I manuali, i quaderni e le schede di lavoro e anche la letteratura pedagogica del nostro paese di provenienza si basano su un approccio monolingue e monoculturale. Per i bambini nati nel paese di immigrazione essi sono inadeguati, troppo complessi dal punto di vista del contenuto e troppo difficili dal punto di vista linguistico perché non sono stati concepiti su una base bilingue. Mancano anche schede di lavoro differenziate che siano concepite su base bilingue o plurilingue. Sarebbe auspicabile avere a disposizione del materiale di insegnamento basato sui principi della metodologia bilingue nonché dei quaderni di esercizi con informazioni su storia, geografia, musica e arte del paese d’origine.

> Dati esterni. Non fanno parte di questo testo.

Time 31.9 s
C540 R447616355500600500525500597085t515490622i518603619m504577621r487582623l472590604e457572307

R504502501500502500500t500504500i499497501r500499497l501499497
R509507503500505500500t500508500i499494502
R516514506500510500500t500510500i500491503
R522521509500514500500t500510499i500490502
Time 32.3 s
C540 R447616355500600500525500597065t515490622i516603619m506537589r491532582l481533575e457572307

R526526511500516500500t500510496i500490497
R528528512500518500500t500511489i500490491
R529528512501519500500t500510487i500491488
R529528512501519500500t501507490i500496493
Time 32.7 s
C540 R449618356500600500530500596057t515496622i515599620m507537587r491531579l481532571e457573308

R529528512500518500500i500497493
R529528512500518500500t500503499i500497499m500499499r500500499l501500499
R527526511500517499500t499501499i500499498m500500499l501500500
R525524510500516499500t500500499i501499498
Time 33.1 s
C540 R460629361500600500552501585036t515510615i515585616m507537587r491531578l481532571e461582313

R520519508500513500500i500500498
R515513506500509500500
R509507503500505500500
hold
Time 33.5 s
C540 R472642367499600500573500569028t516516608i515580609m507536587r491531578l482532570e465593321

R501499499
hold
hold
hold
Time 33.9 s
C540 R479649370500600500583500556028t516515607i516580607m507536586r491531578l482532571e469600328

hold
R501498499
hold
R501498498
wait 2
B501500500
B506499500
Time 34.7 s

L’orario del corso LCO, almeno qui in Svizzera, è scoraggiante poiché la lezione ha luogo dopo la scuola regolare e dopo tutte le altre attività sportive o di altro tipo, entro il lasso di tempo tra le ore 17 e le 20. Se gli alunni vi partecipano è perché sono costretti dai genitori, soprattutto per quanto riguarda il livello superiore. La forte eterogeneità delle classi (a livello di età, di risorse linguistiche o altro) e la discontinuità dell’insegnamento (solo due ore alla settimana) costituiscono un grande problema per l’insegnamento e ne rendono difficile la pianificazione. In una stessa classe, parlo ad esempio dei miei corsi, vi sono alunni di tutte le età, da quella prescolare a quella secondaria. Come docente ho sempre l’impressione di muovermi “sui pattini a rotelle” destreggiandomi tra le differenti età e i diversi livelli linguistici e, poiché insegno in varie scuole, sono permanentemente “sui binari” come un’eterna viaggiatrice.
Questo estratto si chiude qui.